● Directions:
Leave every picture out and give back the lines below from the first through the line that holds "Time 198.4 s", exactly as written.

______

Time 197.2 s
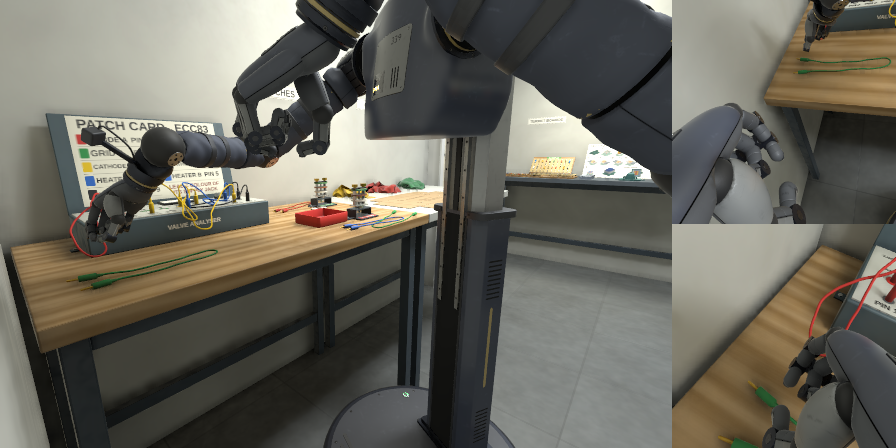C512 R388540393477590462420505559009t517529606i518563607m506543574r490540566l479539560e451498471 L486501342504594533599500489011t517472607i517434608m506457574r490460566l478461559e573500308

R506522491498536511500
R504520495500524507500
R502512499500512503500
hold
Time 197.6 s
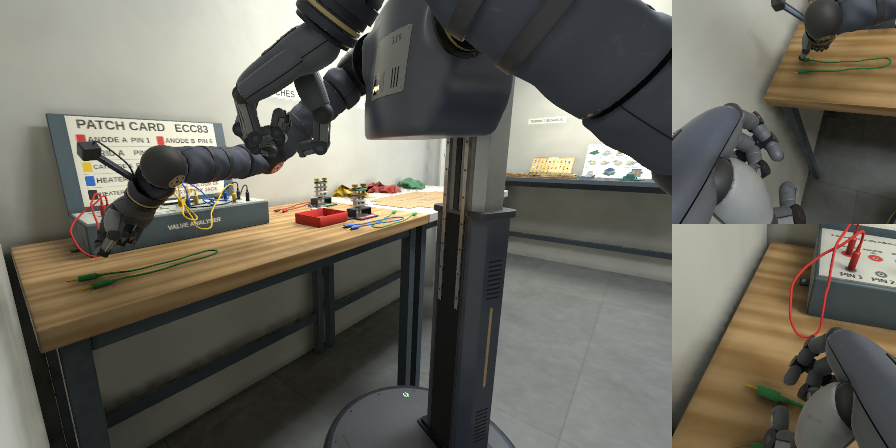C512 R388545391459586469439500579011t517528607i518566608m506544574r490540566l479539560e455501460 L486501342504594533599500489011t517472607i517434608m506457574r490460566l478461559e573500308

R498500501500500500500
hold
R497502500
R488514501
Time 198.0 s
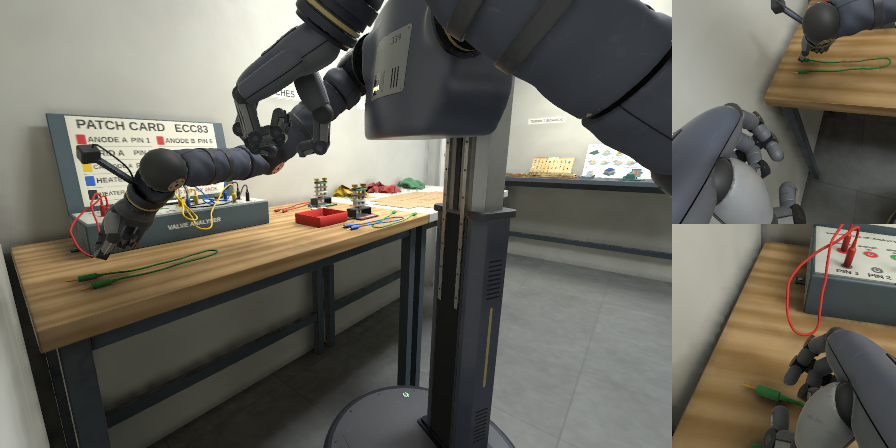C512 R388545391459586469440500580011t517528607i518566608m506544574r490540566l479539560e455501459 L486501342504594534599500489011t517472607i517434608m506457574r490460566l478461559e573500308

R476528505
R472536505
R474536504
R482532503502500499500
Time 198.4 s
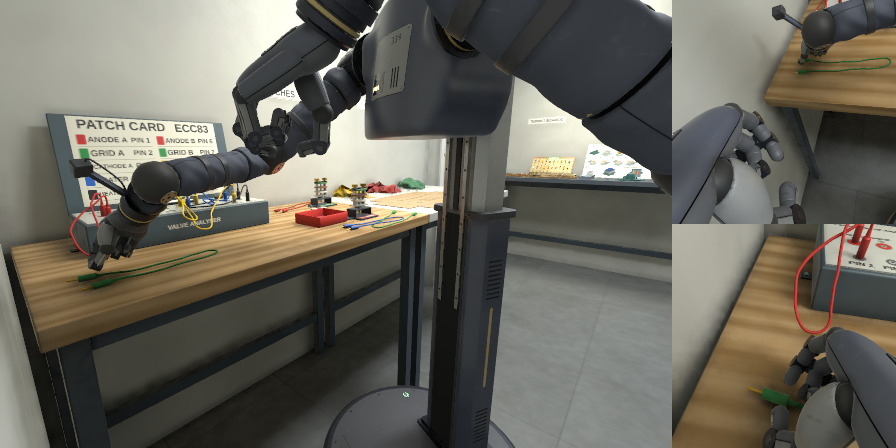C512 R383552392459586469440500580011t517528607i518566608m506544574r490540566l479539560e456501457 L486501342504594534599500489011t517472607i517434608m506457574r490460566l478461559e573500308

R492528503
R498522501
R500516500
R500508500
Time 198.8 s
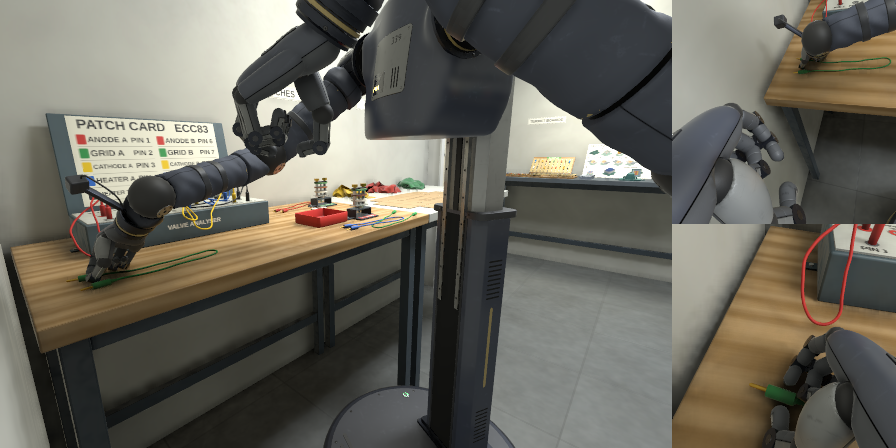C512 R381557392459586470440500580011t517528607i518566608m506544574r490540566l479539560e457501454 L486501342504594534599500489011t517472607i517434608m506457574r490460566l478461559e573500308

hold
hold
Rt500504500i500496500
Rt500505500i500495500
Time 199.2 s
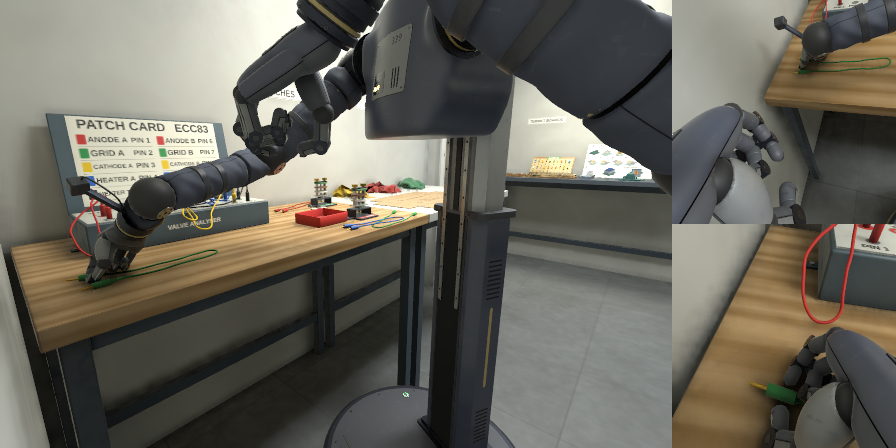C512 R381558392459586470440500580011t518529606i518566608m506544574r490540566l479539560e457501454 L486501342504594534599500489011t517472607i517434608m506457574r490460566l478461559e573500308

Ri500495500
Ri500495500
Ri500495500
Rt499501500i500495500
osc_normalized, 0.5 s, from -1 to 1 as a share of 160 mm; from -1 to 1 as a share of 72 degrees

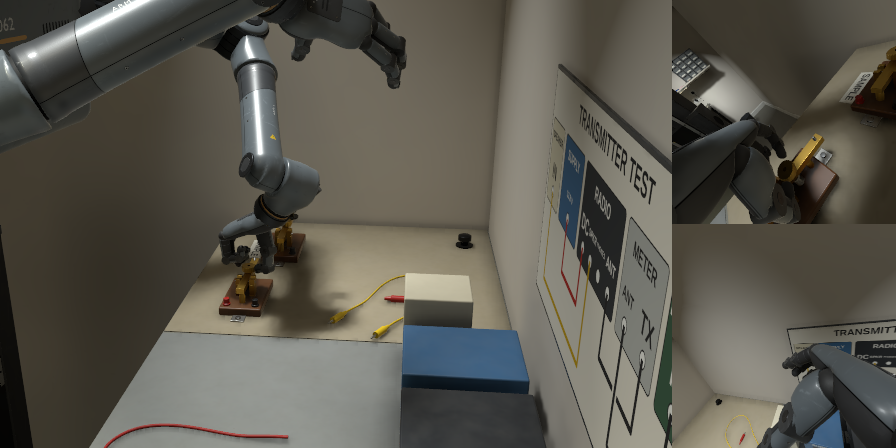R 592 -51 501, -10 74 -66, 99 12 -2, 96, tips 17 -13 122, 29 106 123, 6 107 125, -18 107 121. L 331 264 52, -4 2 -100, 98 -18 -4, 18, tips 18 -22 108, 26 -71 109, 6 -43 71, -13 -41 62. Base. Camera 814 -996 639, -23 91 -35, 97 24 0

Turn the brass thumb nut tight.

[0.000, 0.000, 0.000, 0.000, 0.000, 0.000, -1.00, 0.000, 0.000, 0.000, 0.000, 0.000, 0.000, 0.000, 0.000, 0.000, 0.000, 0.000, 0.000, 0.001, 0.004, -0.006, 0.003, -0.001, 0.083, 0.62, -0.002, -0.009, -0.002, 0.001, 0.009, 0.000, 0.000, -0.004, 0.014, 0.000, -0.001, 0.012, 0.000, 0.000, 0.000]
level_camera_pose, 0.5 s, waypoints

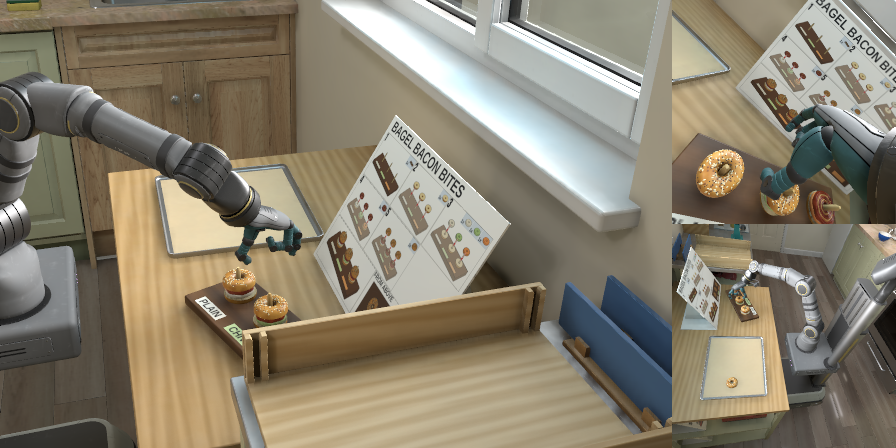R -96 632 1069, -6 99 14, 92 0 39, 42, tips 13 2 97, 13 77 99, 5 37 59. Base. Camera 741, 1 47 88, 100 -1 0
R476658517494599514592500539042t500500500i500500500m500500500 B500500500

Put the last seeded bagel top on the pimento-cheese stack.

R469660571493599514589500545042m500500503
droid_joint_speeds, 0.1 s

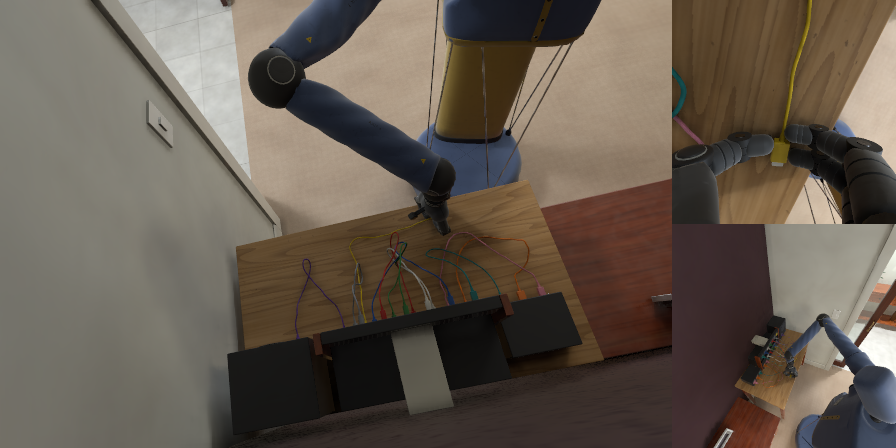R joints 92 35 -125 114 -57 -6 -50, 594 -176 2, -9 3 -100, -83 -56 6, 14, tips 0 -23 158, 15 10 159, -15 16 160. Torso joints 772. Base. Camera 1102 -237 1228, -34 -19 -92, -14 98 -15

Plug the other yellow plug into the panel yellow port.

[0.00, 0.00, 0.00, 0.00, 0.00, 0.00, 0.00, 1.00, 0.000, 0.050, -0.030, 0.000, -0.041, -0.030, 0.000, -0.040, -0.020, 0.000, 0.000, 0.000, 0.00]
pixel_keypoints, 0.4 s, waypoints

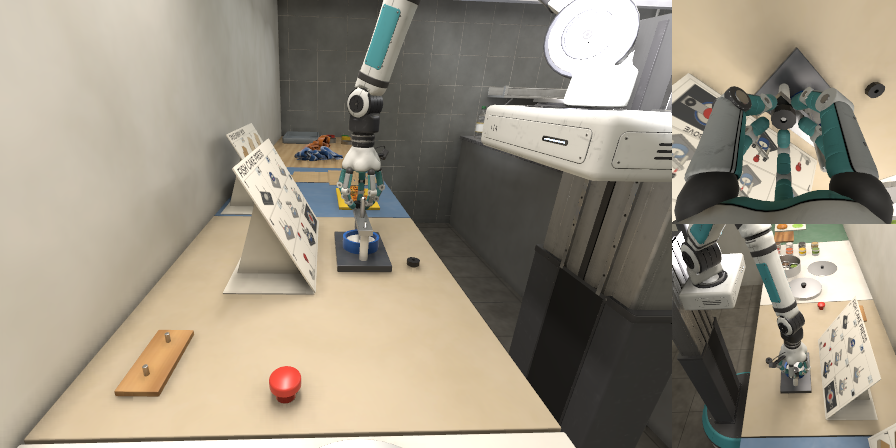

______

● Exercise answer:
Time 197.2 s
C512 R388540393477590462420505559009t517529606i518563607m506543574r490540566l479539560e451498471 L486501342504594533599500489011t517472607i517434608m506457574r490460566l478461559e573500308

R506522491498536511500
R504520495500524507500
R502512499500512503500
hold
Time 197.6 s
C512 R388545391459586469439500579011t517528607i518566608m506544574r490540566l479539560e455501460 L486501342504594533599500489011t517472607i517434608m506457574r490460566l478461559e573500308

R498500501500500500500
hold
R497502500
R488514501
Time 198.0 s
C512 R388545391459586469440500580011t517528607i518566608m506544574r490540566l479539560e455501459 L486501342504594534599500489011t517472607i517434608m506457574r490460566l478461559e573500308

R476528505
R472536505
R474536504
R482532503502500499500
Time 198.4 s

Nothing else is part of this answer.